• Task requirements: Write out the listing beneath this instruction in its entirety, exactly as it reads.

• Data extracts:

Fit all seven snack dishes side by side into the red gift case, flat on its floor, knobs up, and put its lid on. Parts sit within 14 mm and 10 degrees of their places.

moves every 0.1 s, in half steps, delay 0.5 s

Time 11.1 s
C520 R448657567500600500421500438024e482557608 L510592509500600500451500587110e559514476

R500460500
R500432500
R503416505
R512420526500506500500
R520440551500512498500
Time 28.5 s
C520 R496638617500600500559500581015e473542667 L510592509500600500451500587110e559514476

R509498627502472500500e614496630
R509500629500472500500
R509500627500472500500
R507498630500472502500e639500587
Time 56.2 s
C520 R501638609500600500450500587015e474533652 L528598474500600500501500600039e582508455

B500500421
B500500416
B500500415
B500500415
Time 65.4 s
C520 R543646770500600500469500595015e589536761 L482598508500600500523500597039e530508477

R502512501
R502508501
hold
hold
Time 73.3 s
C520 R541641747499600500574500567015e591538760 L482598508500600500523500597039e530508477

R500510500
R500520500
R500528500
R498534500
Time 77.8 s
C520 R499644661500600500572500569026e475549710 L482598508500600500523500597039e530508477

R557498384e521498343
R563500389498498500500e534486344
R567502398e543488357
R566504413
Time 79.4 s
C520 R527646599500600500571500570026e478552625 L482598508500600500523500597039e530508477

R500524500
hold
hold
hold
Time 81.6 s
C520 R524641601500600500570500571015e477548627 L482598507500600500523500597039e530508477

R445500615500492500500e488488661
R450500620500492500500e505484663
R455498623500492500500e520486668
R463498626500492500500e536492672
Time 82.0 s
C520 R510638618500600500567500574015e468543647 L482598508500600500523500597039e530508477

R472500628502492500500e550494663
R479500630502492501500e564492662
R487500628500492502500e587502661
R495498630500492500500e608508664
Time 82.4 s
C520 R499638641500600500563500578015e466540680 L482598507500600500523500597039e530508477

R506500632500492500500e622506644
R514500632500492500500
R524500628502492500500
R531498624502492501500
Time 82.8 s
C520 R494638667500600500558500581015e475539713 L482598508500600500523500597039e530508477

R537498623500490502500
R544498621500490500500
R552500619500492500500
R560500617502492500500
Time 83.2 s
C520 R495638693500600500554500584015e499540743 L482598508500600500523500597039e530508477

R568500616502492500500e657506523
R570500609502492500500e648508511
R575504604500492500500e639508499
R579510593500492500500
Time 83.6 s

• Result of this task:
Fit all seven snack dishes side by side into the red gift case, flat on its floor, knobs up, and put its lid on. Parts sit within 14 mm and 10 degrees of their places.

moves every 0.1 s, in half steps, delay 0.5 s

Time 11.1 s
C520 R448657567500600500421500438024e482557608 L510592509500600500451500587110e559514476

R500460500
R500432500
R503416505
R512420526500506500500
R520440551500512498500
Time 28.5 s
C520 R496638617500600500559500581015e473542667 L510592509500600500451500587110e559514476

R509498627502472500500e614496630
R509500629500472500500
R509500627500472500500
R507498630500472502500e639500587
Time 56.2 s
C520 R501638609500600500450500587015e474533652 L528598474500600500501500600039e582508455

B500500421
B500500416
B500500415
B500500415
Time 65.4 s
C520 R543646770500600500469500595015e589536761 L482598508500600500523500597039e530508477

R502512501
R502508501
hold
hold
Time 73.3 s
C520 R541641747499600500574500567015e591538760 L482598508500600500523500597039e530508477

R500510500
R500520500
R500528500
R498534500
Time 77.8 s
C520 R499644661500600500572500569026e475549710 L482598508500600500523500597039e530508477

R557498384e521498343
R563500389498498500500e534486344
R567502398e543488357
R566504413
Time 79.4 s
C520 R527646599500600500571500570026e478552625 L482598508500600500523500597039e530508477

R500524500
hold
hold
hold
Time 81.6 s
C520 R524641601500600500570500571015e477548627 L482598507500600500523500597039e530508477

R445500615500492500500e488488661
R450500620500492500500e505484663
R455498623500492500500e520486668
R463498626500492500500e536492672
Time 82.0 s
C520 R510638618500600500567500574015e468543647 L482598508500600500523500597039e530508477

R472500628502492500500e550494663
R479500630502492501500e564492662
R487500628500492502500e587502661
R495498630500492500500e608508664
Time 82.4 s
C520 R499638641500600500563500578015e466540680 L482598507500600500523500597039e530508477

R506500632500492500500e622506644
R514500632500492500500
R524500628502492500500
R531498624502492501500
Time 82.8 s
C520 R494638667500600500558500581015e475539713 L482598508500600500523500597039e530508477

R537498623500490502500
R544498621500490500500
R552500619500492500500
R560500617502492500500
Time 83.2 s
C520 R495638693500600500554500584015e499540743 L482598508500600500523500597039e530508477

R568500616502492500500e657506523
R570500609502492500500e648508511
R575504604500492500500e639508499
R579510593500492500500
Time 83.6 s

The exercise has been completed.